O presidente do Banco Central, Gabriel Galípolo, defendeu nesta terça-feira (19) que a liquidação do banco Master não representou risco ao sistema financeiro, mas admitiu que o uso de dinheiro de fraudes pelo banqueiro Daniel Vorcaro “chama a atenção”.
Em audiência na Comissão de Assuntos Econômicos (CAE) do Senado Federal, Galípolo classificou o Master como banco de “terceira divisão” para justificar a ausência de risco sistêmico — mesmo enquanto escândalos políticos e financeiros envolvendo Vorcaro se multiplicam.
A audiência pública foi convocada para que Galípolo respondesse pela liquidação extrajudicial do Master, determinada em novembro do ano passado após indícios de irregularidades. O BC defendeu que, ao identificar sinais de práticas inadequadas em uma instituição financeira, o órgão passa a acompanhar a situação “bem mais de perto”.
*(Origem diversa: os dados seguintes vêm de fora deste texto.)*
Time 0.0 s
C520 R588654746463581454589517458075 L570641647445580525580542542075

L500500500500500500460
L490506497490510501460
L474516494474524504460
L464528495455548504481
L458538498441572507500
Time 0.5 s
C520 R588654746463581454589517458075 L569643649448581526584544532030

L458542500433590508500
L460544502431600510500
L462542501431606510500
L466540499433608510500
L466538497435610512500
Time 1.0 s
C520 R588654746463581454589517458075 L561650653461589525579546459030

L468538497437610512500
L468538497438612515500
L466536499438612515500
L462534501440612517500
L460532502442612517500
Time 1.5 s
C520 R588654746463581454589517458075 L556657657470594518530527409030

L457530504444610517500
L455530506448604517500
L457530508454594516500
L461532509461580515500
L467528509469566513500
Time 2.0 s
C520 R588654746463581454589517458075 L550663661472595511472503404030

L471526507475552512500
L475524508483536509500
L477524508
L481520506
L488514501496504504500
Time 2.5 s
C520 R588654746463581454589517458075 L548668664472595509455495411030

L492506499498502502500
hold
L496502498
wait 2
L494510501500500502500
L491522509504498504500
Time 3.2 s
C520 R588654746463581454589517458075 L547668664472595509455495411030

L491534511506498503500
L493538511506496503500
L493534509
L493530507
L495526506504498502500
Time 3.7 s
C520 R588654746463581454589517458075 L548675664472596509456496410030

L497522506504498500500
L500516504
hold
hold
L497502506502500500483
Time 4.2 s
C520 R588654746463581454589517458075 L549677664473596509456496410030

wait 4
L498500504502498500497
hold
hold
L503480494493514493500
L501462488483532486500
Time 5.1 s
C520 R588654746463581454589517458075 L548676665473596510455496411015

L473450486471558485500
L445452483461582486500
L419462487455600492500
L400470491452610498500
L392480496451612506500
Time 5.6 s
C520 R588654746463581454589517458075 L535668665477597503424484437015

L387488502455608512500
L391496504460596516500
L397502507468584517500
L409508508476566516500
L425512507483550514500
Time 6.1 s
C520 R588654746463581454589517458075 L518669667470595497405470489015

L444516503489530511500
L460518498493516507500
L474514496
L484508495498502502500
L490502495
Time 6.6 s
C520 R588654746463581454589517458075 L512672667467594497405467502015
A sessão reuniu senadores dispostos a questionar uma reunião fora de agenda entre Galípolo e Vorcaro, além da suposta omissão do BC enquanto os ativos do Master saltavam de R$ 3,7 bilhões para R$ 82 bilhões — trajetória que antecedeu a intervenção da autoridade monetária.
Teia de repasses políticos
Enquanto Galípolo falava no Senado, o nome de Vorcaro permanecia associado a uma série de repasses que constrangem a cena política. Na semana passada, veio à tona que o banqueiro pagou R$ 61 milhões para financiar um filme sobre Jair Bolsonaro, após negociações com o senador Flávio Bolsonaro (PL-RJ), que cobrava os valores e pressionava pelos pagamentos.
A Polícia Federal identificou ainda indícios de que Vorcaro bancou ao menos três viagens internacionais do senador Ciro Nogueira, presidente do Progressistas — apontado pela PF como destinatário central das vantagens indevidas, em esquema que incluía pagamentos mensais e emendas parlamentares redigidas pelo próprio banco.
O Banco Master também realizou pagamentos superiores a R$ 80 milhões ao escritório de advocacia de Viviane Barci de Moraes, esposa do ministro Alexandre de Moraes, do Supremo Tribunal Federal.
Silêncio sobre o filme e pressão por CPMI
Na audiência, Galípolo não mencionou diretamente o financiamento ao filme sobre Bolsonaro — lacuna que alimenta o debate político em torno do caso. Os áudios em que Flávio Bolsonaro chama Vorcaro de “irmão” e cobra R$ 134 milhões pela produção reacenderam a pressão por investigação parlamentar: uma CPMI do Master segue travada pelo presidente do Congresso, Davi Alcolumbre.
O presidente do BC também foi questionado sobre visitas realizadas por Vorcaro ao Banco Central antes de sua prisão e sobre a possível participação de ex-servidores da instituição nas irregularidades investigadas. Galípolo respondeu que a supervisão bancária intensifica o monitoramento quando surgem evidências de condutas inadequadas, sem detalhar os casos específicos envolvendo o Master.
Daniel Vorcaro foi preso em operação que investigava a emissão de títulos de crédito falsos. O banco Master tinha ativos estimados em R$ 82 bilhões no momento da liquidação, tornando-se um dos maiores casos de intervenção regulatória recente no setor financeiro nacional.